Seniors Program: Patrick and Carol´s testimony.
The Experience – SEPA Spanish School Costa Rica
Today we said “hasta luego” for the last time as we started our walk to the bus stop in town from SEPA Spanish School. After attending two weeks of “Survival Spanish” classes we were sad at leaving. We’d met interesting people and our Spanish had advanced from “non-existent” to “confused”!
These two weeks were one of highlights of our round the world trip … if not the highlight.
We had intended to take Spanish classes later in our travels. But on the spur of the moment while staying in Uvita we decided to look at options for Spanish classes in Costa Rica. Doing a Google search I found the SEPA Spanish Language School and Environmental Center. I then discovered that it was in the San Isidro only a short distance away from where we were staying in Uvita.
Looking through the conditions I saw there was a notice period of three weeks … but we wanted to start the following Monday. I immediately shot an email through enquiring whether this was possible. The next day I received a reply that I needed to complete the registration form and we could start as planned.
SEPA Spanish School – San Isidro
Our homestay family met us on arrival at the bus station in San Isidro on the Sunday afternoon. Feeling quite apprehensive about this looming experience we were taken to their house. Located in a peaceful barrio up out of town. Shadowed by towering, cloud capped mountains and close to the jungle. Lots of bird life and on some nights we could hear the coyotes howling.
Our “home” was very comfortable. We had an upstairs room with a bathroom and a verandah along the front where I spent many afternoon hours.
The only problem … none of the family spoke English!
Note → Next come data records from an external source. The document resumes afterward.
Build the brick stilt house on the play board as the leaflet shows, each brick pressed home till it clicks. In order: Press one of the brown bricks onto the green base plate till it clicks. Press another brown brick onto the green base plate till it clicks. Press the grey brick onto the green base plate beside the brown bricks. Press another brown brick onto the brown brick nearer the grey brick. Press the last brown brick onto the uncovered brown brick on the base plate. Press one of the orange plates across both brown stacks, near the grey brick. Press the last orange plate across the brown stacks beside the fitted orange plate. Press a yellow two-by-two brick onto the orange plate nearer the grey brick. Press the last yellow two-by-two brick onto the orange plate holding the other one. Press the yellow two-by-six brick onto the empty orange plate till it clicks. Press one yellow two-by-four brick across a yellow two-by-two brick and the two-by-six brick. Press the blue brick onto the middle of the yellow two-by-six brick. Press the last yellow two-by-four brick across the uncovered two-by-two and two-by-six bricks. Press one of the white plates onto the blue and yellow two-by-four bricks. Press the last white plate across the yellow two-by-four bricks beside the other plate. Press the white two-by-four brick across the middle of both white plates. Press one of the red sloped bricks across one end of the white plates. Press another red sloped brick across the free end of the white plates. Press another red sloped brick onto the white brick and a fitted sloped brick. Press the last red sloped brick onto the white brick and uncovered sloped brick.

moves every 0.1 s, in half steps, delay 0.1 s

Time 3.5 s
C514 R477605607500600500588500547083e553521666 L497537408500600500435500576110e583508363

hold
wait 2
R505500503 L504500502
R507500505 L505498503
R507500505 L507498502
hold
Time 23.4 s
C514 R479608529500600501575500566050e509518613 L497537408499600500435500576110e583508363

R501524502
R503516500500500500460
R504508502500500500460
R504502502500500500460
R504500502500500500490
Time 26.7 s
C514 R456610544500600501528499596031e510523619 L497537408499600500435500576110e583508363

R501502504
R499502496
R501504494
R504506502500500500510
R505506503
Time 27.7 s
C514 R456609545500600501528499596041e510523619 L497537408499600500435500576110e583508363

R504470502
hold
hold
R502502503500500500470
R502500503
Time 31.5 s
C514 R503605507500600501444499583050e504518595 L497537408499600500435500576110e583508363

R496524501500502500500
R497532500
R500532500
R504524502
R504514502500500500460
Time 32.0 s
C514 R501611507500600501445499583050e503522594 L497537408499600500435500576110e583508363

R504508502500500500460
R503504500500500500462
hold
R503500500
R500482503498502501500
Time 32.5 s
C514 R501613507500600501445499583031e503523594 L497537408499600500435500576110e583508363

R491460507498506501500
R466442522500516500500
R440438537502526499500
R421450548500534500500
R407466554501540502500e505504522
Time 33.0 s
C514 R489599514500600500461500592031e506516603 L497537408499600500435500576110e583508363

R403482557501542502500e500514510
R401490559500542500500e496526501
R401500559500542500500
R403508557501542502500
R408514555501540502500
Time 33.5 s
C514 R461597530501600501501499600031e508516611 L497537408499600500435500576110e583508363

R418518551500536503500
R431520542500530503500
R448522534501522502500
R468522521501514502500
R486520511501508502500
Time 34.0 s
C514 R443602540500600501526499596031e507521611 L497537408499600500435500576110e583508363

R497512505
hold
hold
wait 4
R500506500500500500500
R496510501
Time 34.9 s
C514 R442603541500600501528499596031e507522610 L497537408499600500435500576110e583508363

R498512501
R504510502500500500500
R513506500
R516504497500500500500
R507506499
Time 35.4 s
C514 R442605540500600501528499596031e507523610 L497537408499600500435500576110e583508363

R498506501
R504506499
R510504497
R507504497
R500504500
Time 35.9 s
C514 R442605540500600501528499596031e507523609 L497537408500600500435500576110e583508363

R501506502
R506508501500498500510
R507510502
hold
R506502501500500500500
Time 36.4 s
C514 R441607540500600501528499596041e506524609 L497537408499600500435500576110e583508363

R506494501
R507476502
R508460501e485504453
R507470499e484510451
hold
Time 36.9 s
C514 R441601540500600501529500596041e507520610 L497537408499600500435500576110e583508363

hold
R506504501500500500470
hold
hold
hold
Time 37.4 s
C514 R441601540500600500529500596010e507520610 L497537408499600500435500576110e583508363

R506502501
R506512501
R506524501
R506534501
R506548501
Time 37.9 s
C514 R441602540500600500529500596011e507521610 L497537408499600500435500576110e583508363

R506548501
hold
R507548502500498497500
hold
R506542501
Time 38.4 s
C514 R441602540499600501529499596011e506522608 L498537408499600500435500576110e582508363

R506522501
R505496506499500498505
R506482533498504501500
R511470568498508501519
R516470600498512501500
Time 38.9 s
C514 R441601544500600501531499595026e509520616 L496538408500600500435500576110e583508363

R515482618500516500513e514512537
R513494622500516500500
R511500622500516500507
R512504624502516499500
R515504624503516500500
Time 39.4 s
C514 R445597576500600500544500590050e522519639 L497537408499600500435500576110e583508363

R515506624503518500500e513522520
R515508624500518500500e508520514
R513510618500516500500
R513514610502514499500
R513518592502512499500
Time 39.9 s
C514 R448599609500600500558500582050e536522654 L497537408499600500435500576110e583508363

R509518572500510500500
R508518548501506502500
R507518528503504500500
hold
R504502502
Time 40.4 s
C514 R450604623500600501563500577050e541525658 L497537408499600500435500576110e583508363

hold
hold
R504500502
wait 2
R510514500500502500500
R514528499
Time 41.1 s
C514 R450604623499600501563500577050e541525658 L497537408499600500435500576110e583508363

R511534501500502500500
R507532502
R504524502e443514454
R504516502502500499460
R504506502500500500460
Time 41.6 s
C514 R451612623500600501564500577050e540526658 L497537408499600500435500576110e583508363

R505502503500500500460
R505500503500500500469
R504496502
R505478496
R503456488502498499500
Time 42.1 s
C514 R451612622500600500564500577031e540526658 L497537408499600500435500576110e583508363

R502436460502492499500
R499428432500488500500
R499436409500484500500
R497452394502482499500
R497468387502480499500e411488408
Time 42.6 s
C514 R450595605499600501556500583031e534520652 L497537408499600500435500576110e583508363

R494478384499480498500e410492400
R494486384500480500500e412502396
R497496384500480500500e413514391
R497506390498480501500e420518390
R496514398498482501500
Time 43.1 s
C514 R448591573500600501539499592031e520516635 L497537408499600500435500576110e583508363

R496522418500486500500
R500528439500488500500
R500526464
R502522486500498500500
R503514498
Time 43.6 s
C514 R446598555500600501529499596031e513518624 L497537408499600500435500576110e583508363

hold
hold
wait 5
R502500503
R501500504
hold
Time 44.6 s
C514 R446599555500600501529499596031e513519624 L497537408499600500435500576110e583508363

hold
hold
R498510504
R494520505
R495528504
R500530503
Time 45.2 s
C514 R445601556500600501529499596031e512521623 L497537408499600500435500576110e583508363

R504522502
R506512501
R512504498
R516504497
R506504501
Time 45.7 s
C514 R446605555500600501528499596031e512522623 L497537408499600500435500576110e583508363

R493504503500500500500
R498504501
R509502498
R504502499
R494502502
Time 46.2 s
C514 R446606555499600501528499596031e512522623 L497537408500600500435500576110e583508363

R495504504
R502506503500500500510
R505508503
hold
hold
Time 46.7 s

Our first dinner was very subdued with very little conversation … adding to the apprehension. Our concerns were short lived. Before setting out the following day for our first day of school, our “mom” gave us a large helping of a nutritious Costan Rican breakfast – pinto and scrambled eggs. She then walked us to the bus stop, showed us how to catch the bus, where to get off and then walked us to the school. At the SEPA Spanish school gate she said goodbye and left.
Greeted by a chattering group of young people who we later learnt had been at the school for two months. From a community college in Mount Hood Oregon they were doing a part semester of learning Spanish in Costa Rica. Their Spanish experience was immersion. Staying with a local family, added to activities and social involvement with the local community.
As the name suggests, the school has a keen interest in managing and preserving the Costa Rican natural environment.
Our Spanish Lessons
We were introduced to our young teacher Paula. She was patient and understanding and assured us that this would be an interesting – but challenging – experience. It turned out to be exactly as she described … with a bit more challenging!
Due to the short notice of the SEPA Spanish School classes the first week schedule had to be shuffled around. With easily agreed alternatives negotiated.
Paula is also an art teacher and very talented artist. Her prior teaching commitments meant that she would not be available for the second week.
So for the second week Karina took up the challenge!
She did admirably well taking us step-by-step through our introduction to Survival Spanish.
Besides the 4 hour daily lessons we also had two outings. The first to a butterfly farm and the second to a farmers market.
Visit to Butterfly Farm
On our second day we visited a butterfly farm and afterwards went to a local farm. Our lack of Spanish made it impossible for us to understand all the information about these businesses. But we did witness a butterfly breaking its way out a pupa … a real live birth! And it was interesting to learn that the butterfly farm was set up to offset the very cyclical nature of coffee farming. The farmed pupae are now exported all around the world.
All through the week I felt that my Spanish was like the butterflies at the butterfly farm. Words flying around in my head and none together.
Feria del Agricultor
During the second week we attended a local farmers market. To get there we had to ask local people for directions. Then at the market ask farmers in Spanish about the fruit and vegetables. “What were they called”, “How much did they cost?”, “How do you eat them?”, “How do you cook them?”
The market has a wide range of produce as well as other natural products like coconut oils, cheeses, cakes and bread as well as handmade jewellery items. It was spotlessly clean and neatly laid out.
The visit was interesting, informative and educational. As well as being an immersion in the local society.
In Conclusion – My Thoughts About SEPA and San Isidro
- Grateful thanks to everyone we met who made our visit so motivating, stimulating and memorable.
- SEPA – Nidia, for making our short notice visit possible, Paula and Karina for being so patient and helpful.
- Our “mother” Maria Elena Jimenez who cooked and cared for us, our “father” Gerardo Mora and the children Kevin, Kembly and little Keily. For having us in your home and having to try and communicate with us.